Awesome, please do so!

Jan 26 '19 18:01 Datseris

This issue now has a 100$ bounty on it. (Which means anyone who solves it gets the 100$)

Mar 16 '19 16:03 Datseris

related: https://aip.scitation.org/doi/10.1063/1.5024914

Apr 29 '19 16:04 Datseris

Note: The https://aip.scitation.org/doi/10.1063/1.5024914 paper is extremely wordy, and basically says that "counting the shortest N% of distances in the recurrence plot as recurring" is a good way to ensure some Recurrence Quantification Analysis less sensitive to embedding dimensions.

That is, keeping recurrence rate constant as embedding dimensions increase allows other RQA measures to be stabler.

Feb 11 '20 11:02 yuxi-liu-wired

I read chapter 1 of Webber and Marwan.
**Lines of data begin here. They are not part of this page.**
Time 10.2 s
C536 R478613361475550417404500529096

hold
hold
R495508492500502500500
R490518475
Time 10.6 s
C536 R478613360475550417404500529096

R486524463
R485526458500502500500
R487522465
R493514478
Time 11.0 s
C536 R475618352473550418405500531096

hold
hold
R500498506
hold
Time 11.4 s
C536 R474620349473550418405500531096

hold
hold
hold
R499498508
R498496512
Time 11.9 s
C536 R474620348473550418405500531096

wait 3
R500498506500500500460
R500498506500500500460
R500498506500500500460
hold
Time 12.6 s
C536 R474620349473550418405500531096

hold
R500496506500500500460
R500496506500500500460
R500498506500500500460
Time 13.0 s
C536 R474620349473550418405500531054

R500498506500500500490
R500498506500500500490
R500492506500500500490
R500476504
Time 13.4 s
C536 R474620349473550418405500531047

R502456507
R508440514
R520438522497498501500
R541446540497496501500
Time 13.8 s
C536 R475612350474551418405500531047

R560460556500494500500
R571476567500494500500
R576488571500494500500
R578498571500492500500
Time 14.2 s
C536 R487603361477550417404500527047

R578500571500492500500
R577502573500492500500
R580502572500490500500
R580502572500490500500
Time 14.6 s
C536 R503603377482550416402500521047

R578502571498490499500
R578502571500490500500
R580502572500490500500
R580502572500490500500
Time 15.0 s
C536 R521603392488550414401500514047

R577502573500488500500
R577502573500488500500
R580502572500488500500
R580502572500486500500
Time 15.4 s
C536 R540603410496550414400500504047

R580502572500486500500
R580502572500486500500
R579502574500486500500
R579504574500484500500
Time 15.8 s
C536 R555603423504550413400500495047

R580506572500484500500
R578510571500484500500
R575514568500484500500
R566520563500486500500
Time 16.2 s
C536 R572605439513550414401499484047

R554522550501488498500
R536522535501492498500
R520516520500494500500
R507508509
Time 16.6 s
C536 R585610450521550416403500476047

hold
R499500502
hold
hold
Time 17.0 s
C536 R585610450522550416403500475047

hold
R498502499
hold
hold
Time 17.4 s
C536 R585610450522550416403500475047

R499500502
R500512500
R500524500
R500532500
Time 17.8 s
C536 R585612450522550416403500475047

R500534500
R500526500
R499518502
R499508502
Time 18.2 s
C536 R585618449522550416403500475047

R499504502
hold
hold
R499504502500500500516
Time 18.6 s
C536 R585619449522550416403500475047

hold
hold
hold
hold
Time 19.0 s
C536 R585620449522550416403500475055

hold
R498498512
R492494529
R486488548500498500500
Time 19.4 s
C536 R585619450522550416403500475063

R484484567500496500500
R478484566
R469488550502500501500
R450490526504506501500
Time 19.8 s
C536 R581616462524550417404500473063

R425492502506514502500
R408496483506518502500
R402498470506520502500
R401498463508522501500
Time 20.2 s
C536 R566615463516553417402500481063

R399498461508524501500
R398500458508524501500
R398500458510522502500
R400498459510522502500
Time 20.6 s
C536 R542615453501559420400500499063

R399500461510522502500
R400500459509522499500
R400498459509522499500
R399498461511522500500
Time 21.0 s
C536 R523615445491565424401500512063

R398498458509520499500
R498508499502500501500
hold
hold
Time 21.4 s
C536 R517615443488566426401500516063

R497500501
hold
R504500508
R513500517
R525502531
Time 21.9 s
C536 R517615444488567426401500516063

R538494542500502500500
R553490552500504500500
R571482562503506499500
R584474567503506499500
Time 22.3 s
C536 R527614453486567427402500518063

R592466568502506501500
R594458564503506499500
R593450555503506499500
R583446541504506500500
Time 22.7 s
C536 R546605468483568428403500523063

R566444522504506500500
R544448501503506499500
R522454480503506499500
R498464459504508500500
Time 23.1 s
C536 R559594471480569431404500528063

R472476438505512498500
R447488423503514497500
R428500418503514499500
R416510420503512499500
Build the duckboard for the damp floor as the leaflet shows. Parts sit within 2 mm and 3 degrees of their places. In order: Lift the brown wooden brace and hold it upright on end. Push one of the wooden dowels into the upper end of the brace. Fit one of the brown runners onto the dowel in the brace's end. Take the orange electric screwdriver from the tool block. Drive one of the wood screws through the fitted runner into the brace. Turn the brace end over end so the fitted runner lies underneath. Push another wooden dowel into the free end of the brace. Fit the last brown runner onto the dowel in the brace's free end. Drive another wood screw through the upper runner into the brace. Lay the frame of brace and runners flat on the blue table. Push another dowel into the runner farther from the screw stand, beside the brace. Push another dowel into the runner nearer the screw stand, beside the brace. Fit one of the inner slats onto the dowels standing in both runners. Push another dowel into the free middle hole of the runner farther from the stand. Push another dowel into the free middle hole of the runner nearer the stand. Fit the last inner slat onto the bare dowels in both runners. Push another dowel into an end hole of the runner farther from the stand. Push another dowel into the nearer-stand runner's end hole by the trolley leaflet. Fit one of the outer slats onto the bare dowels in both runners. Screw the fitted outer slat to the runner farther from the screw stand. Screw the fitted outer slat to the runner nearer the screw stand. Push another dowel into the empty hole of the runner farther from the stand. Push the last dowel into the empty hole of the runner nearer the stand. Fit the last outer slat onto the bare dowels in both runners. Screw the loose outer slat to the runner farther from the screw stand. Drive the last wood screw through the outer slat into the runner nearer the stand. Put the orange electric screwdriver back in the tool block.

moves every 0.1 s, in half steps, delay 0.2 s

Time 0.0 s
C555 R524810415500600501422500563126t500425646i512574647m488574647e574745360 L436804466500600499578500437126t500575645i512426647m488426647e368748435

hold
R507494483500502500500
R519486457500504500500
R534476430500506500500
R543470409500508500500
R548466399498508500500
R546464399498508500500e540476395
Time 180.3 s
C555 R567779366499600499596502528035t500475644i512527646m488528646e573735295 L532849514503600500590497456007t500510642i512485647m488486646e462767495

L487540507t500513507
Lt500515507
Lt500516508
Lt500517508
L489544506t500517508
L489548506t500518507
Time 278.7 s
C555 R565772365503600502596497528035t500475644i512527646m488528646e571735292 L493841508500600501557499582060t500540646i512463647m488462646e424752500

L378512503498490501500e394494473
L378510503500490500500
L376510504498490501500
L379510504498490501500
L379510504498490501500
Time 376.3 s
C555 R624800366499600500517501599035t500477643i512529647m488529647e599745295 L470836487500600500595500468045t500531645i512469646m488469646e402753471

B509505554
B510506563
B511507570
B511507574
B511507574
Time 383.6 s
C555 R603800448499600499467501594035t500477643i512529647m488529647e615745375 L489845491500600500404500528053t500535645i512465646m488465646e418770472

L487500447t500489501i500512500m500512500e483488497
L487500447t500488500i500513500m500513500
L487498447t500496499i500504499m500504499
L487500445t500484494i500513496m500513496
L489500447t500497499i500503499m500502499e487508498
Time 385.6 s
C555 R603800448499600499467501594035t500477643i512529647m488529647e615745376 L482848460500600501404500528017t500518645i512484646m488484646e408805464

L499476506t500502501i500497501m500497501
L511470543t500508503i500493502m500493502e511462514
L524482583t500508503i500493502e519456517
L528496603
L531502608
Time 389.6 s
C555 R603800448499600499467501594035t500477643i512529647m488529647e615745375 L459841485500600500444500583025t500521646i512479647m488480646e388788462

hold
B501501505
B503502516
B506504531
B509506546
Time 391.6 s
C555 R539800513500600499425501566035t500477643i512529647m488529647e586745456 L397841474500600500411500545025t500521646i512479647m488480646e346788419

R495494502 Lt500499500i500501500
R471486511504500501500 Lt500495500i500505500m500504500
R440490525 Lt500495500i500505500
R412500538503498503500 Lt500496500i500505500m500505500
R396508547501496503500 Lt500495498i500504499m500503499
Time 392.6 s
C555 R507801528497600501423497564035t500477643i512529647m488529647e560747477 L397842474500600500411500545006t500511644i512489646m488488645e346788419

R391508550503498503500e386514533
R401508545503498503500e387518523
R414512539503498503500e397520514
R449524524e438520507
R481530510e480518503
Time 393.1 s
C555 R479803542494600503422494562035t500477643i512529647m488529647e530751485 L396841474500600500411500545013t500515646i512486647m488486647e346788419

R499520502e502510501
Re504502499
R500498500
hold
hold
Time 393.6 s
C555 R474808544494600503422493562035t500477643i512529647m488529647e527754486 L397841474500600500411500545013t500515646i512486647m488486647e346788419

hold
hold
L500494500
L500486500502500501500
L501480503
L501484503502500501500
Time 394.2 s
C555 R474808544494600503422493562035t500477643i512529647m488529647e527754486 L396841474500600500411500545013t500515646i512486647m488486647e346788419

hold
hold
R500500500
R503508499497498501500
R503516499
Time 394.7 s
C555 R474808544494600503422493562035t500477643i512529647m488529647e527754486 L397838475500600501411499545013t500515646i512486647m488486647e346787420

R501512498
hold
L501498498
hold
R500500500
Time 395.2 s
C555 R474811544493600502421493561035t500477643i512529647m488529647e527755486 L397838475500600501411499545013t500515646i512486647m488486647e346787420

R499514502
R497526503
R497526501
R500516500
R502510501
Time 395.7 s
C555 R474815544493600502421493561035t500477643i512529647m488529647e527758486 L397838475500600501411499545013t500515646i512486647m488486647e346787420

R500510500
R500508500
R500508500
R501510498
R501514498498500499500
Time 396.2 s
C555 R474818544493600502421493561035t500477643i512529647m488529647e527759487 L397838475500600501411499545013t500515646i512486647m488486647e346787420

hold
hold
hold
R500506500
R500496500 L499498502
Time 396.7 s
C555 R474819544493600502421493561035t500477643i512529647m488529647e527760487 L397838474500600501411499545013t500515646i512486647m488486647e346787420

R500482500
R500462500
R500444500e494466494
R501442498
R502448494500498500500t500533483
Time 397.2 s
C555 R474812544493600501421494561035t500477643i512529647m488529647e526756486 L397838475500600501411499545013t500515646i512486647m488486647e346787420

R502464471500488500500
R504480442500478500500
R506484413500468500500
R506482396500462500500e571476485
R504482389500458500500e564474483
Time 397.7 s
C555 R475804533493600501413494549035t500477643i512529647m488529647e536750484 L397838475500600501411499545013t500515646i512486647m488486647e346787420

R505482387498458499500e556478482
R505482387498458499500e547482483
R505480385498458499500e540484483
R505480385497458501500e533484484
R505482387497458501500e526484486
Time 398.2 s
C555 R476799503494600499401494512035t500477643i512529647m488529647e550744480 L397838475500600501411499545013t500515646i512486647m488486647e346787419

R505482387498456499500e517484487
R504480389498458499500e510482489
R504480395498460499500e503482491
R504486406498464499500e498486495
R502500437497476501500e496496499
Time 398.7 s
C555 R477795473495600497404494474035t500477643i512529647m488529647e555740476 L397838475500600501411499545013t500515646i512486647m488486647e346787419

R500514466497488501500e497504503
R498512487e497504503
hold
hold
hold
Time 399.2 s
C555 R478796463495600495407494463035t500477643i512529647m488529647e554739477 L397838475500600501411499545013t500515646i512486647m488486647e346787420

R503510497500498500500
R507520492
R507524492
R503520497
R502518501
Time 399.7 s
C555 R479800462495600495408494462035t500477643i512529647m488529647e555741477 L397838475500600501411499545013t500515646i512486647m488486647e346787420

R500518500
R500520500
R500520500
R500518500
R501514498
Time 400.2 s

It seems that this question is solved? Just pass kwarg to the integrator, and it's done. The only notable

Thus possibly this bounty is outdated.

Feb 11 '20 17:02 yuxi-liu-wired

@yuxiliu1995 can you please give more detail? What we are talking about here is having a method (a function) that you give in your dataset and then function returns an optimal value for ε, much like the functions estimate_delay which return an optimal value for e.g. τ.

Feb 11 '20 21:02 Datseris

I read Chapter 1 of Marwan, https://aip.scitation.org/doi/10.1063/1.5024914 , as well as many cited papers. It seems there is no good way to do this other than to try a few and see what works. It is just a collection of gut feelings, case studies, and appeal to numerical simulation.

Not only is it unmathematical, it is also simple. There are only a few methods for choosing ε:

ε = p * std, with 0.2 < p < 0.4
ε < 0.1 * mean.
ε = p * median with p ~ 0.2.
ε = p * diameter, with p < 0.1, or p ~ 0.05, or 0.2 < p < 0.4.
ε = p-quantile, with 0.01< p < 0.05.
ε > 5 * std of noise, in the case where the measurement device has a Gaussian noise distribution with a known std.
ε = argmin |1 − Np(ε)/Nn(ε)|, where
- Np is the number of "significant peaks" in the histogram, where each bin counts the total number of black pixels in a diagonal line in the recurrence plot. ("significant" is not well-defined)
- Nn is the average number of neighbours, that is, the average number of black pixels in each vertical column in the recurrence plot.
Draw RR vs ε on a loglog plot, and select ε in the middle of a linear region, since that's where a scaling law is working, and the dynamics is presumably found.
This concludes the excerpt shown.